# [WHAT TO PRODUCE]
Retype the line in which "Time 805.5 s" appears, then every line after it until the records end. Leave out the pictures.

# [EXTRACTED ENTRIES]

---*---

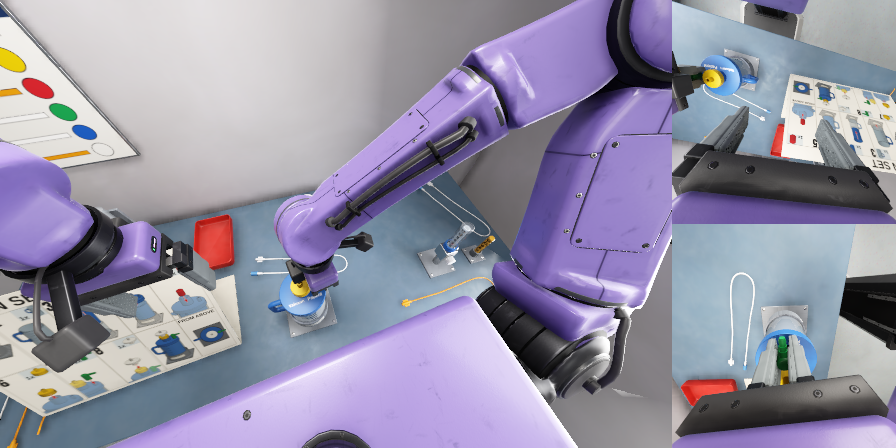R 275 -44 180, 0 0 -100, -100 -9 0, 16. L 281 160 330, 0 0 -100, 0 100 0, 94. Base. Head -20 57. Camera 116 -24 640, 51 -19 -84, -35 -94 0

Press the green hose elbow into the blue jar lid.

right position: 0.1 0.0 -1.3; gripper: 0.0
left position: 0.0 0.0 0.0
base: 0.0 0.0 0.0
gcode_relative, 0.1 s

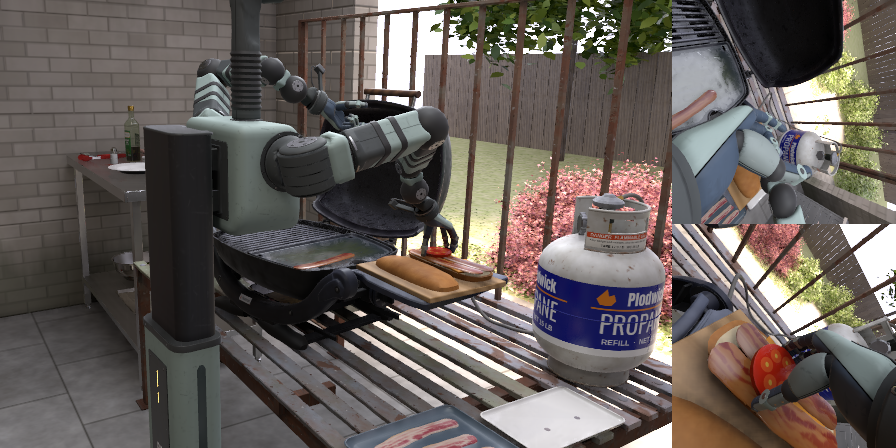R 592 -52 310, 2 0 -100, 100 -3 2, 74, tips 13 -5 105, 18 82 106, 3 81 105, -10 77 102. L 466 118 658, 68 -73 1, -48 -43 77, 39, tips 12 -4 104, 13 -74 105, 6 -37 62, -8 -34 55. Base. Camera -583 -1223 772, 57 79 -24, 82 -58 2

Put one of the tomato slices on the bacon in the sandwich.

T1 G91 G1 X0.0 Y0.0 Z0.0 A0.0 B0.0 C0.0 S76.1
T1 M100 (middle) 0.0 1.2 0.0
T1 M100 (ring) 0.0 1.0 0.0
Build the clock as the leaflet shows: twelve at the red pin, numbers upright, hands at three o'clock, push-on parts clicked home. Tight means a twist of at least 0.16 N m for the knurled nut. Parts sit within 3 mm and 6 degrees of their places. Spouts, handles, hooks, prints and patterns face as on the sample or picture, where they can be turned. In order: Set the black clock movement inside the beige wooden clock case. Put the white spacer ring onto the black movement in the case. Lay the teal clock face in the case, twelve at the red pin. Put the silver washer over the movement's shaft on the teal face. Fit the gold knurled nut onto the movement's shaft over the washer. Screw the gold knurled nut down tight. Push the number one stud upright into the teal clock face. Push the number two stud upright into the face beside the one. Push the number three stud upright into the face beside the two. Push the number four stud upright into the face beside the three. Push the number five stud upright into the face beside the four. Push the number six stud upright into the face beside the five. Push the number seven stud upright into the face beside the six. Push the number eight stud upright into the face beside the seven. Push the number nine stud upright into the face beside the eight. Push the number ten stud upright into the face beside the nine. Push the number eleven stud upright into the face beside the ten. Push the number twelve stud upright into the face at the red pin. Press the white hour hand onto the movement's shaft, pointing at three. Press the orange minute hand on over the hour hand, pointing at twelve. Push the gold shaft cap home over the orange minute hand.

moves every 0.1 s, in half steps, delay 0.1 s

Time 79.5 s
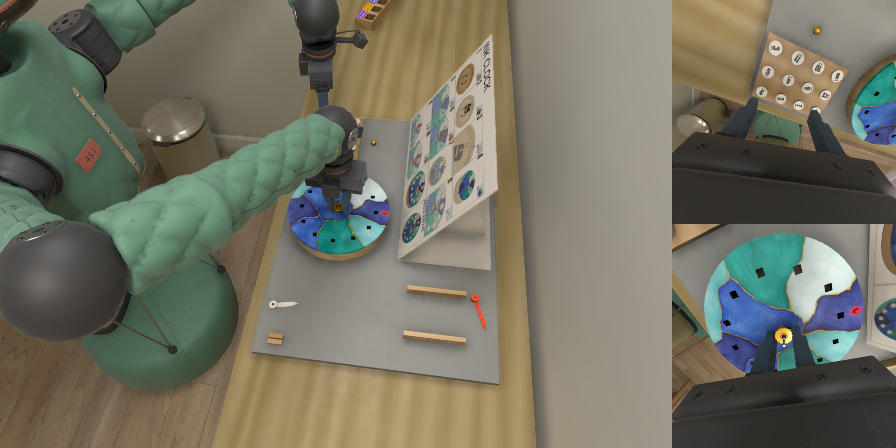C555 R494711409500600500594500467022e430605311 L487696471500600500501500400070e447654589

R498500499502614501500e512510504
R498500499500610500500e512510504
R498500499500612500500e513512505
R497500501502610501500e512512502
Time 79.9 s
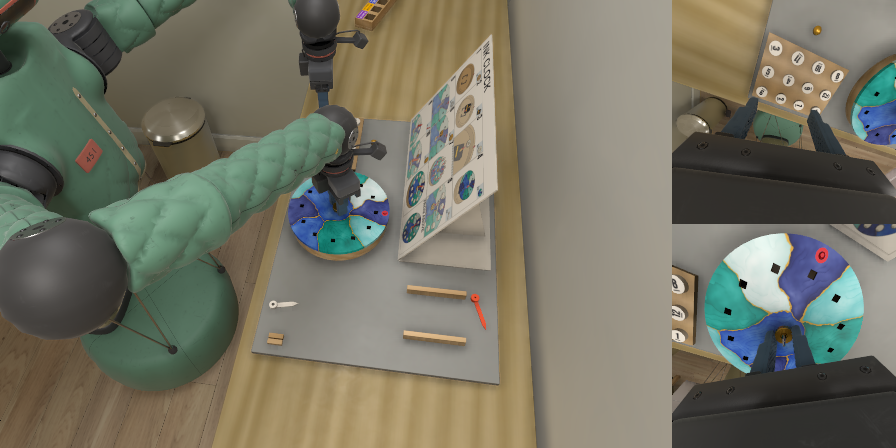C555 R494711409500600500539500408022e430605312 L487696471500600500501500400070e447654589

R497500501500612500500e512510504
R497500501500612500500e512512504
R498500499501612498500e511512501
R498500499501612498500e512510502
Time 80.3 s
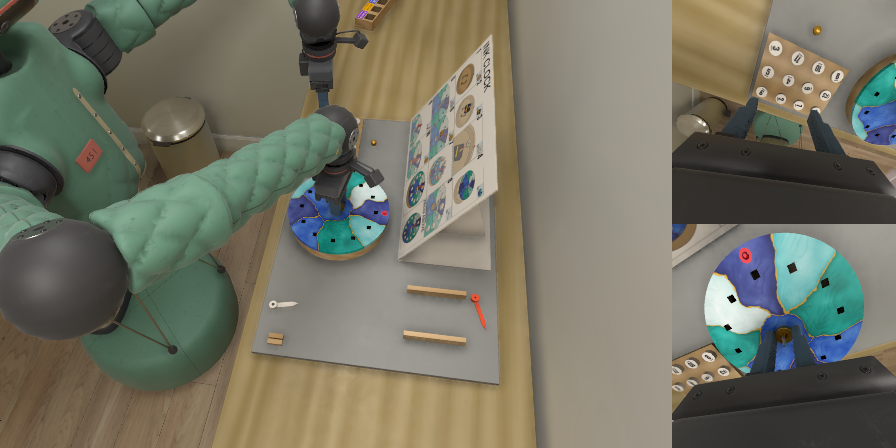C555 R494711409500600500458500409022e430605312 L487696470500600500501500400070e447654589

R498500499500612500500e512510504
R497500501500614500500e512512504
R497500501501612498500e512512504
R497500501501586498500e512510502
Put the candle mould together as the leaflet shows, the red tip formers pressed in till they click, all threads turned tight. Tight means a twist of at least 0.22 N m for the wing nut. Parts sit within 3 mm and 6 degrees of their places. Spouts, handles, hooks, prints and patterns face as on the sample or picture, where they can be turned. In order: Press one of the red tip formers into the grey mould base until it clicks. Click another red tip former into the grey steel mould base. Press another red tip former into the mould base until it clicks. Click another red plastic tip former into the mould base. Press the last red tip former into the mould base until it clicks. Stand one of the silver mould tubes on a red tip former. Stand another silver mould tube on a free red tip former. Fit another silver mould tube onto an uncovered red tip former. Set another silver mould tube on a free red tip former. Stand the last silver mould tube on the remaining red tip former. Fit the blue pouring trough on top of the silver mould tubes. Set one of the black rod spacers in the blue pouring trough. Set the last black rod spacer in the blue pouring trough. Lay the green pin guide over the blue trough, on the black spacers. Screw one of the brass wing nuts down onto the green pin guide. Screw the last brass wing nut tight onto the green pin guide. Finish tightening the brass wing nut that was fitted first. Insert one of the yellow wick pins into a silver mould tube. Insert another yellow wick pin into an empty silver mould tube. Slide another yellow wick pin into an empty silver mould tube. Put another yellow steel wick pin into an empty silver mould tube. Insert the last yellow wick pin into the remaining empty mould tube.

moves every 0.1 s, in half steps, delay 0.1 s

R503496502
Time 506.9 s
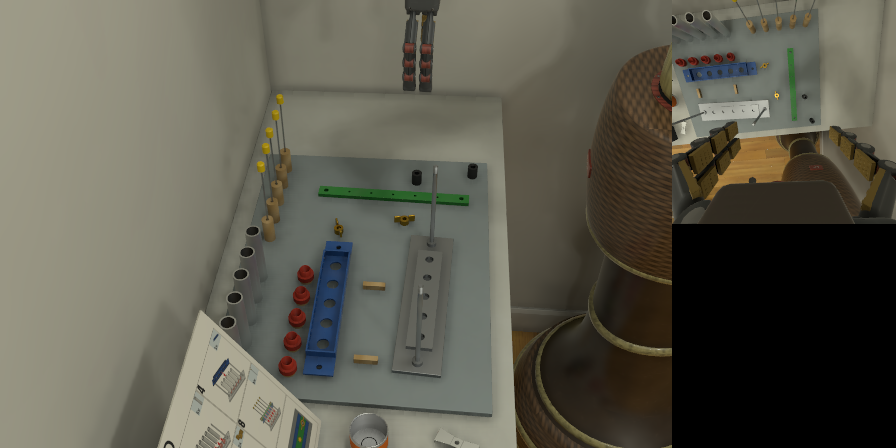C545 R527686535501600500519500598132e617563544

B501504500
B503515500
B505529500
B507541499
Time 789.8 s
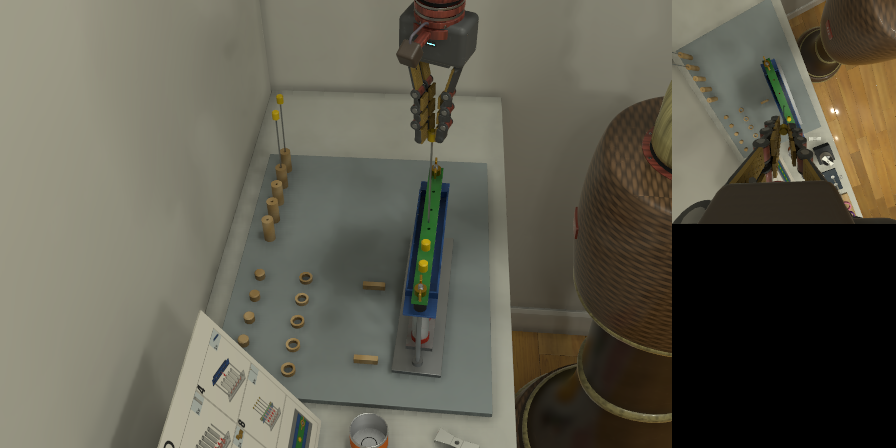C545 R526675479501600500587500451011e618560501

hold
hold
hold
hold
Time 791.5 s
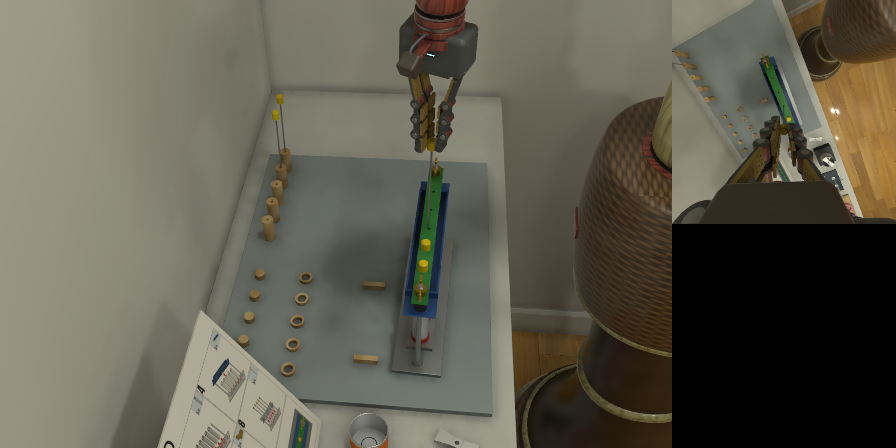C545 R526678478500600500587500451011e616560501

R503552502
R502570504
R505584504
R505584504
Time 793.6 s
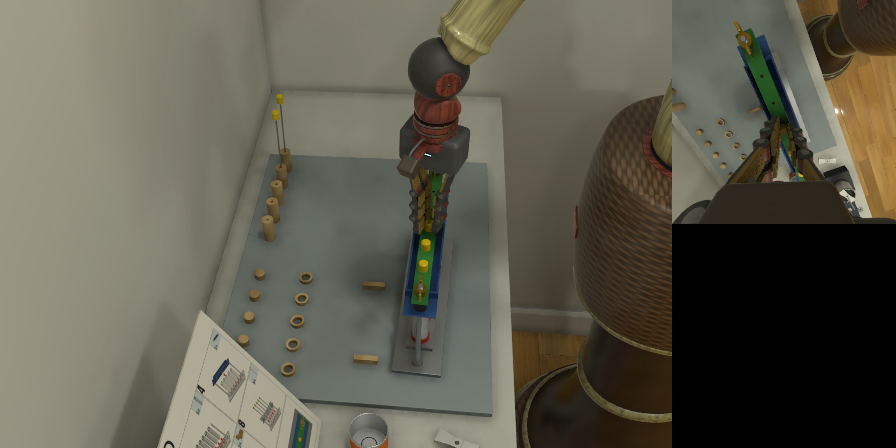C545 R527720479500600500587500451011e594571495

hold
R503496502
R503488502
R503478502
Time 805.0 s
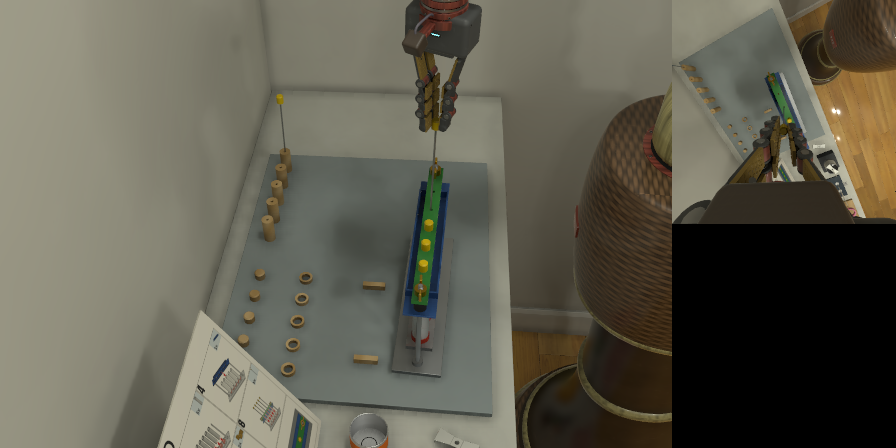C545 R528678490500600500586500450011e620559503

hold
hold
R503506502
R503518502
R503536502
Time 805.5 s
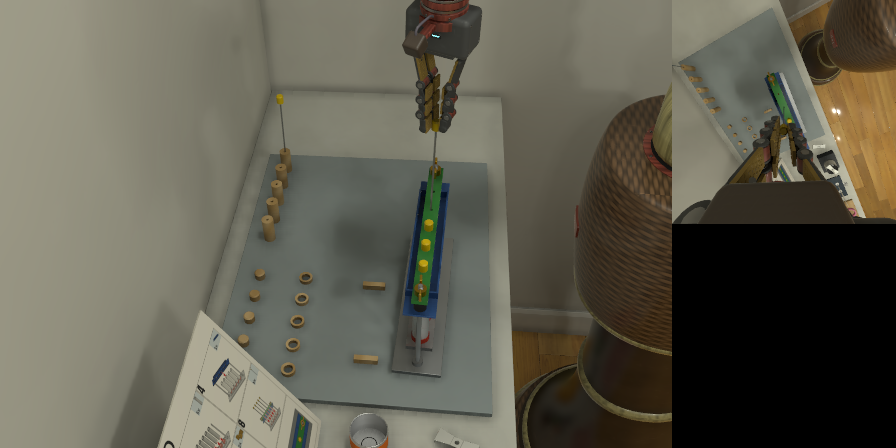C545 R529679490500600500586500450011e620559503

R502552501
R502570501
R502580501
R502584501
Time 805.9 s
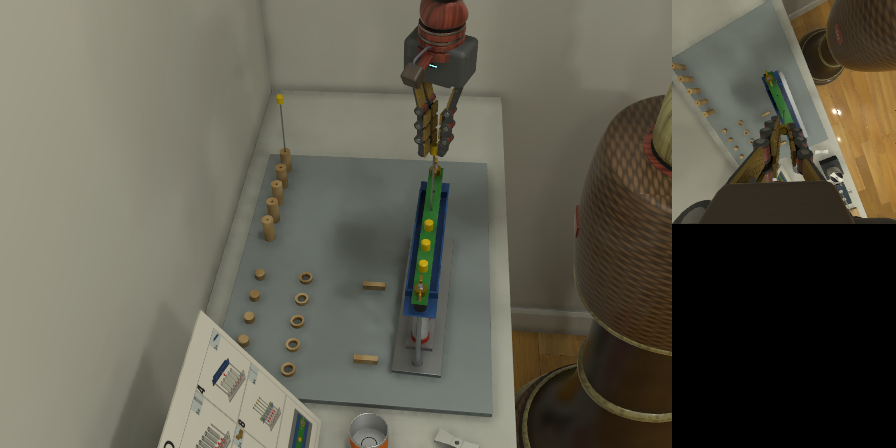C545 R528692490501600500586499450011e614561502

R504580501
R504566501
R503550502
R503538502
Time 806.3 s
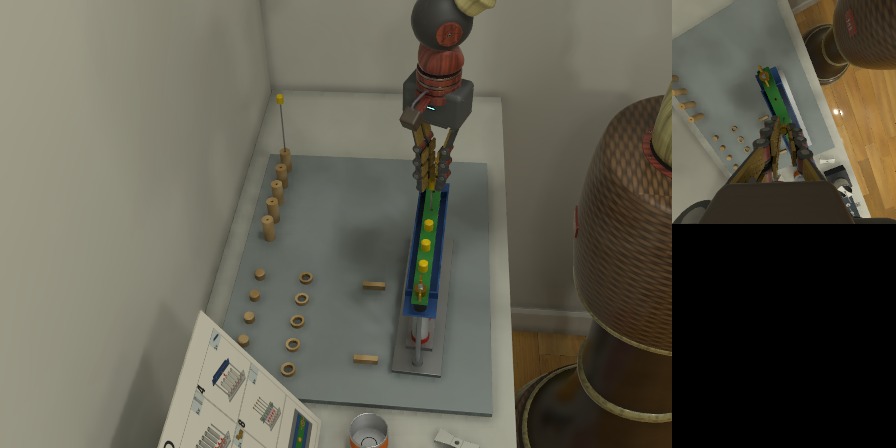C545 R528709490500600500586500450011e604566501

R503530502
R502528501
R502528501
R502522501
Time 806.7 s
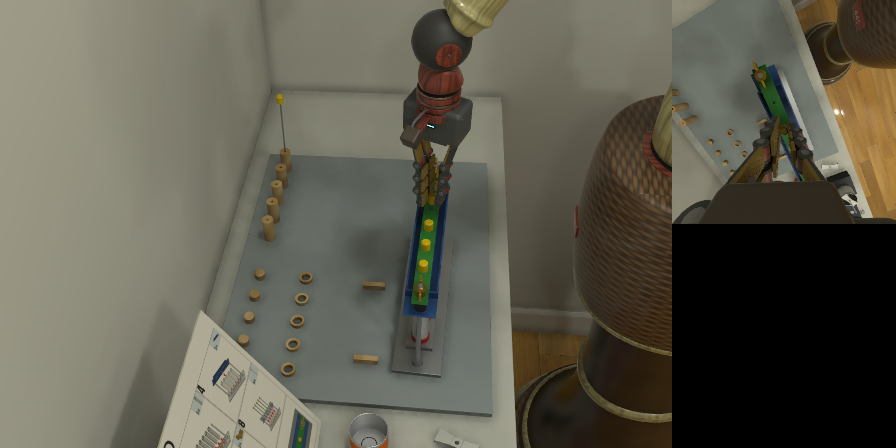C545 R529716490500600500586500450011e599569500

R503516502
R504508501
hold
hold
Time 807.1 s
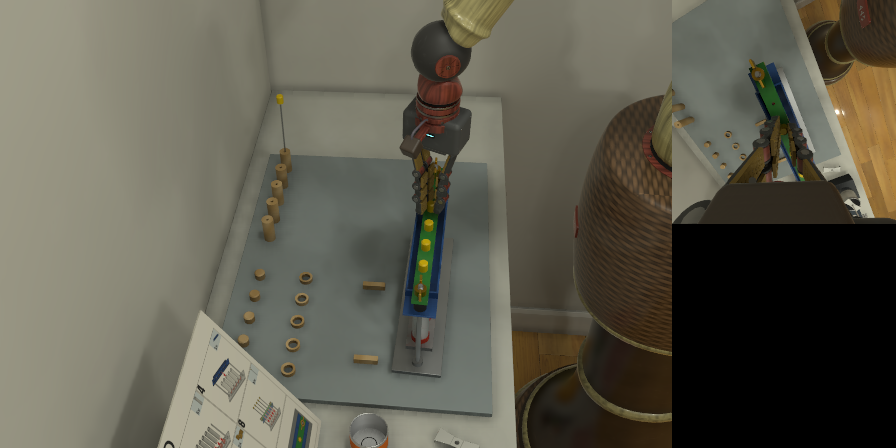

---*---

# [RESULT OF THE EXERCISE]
Time 805.5 s
C545 R529679490500600500586500450011e620559503

R502552501
R502570501
R502580501
R502584501
Time 805.9 s
C545 R528692490501600500586499450011e614561502

R504580501
R504566501
R503550502
R503538502
Time 806.3 s
C545 R528709490500600500586500450011e604566501

R503530502
R502528501
R502528501
R502522501
Time 806.7 s
C545 R529716490500600500586500450011e599569500

R503516502
R504508501
hold
hold
Time 807.1 s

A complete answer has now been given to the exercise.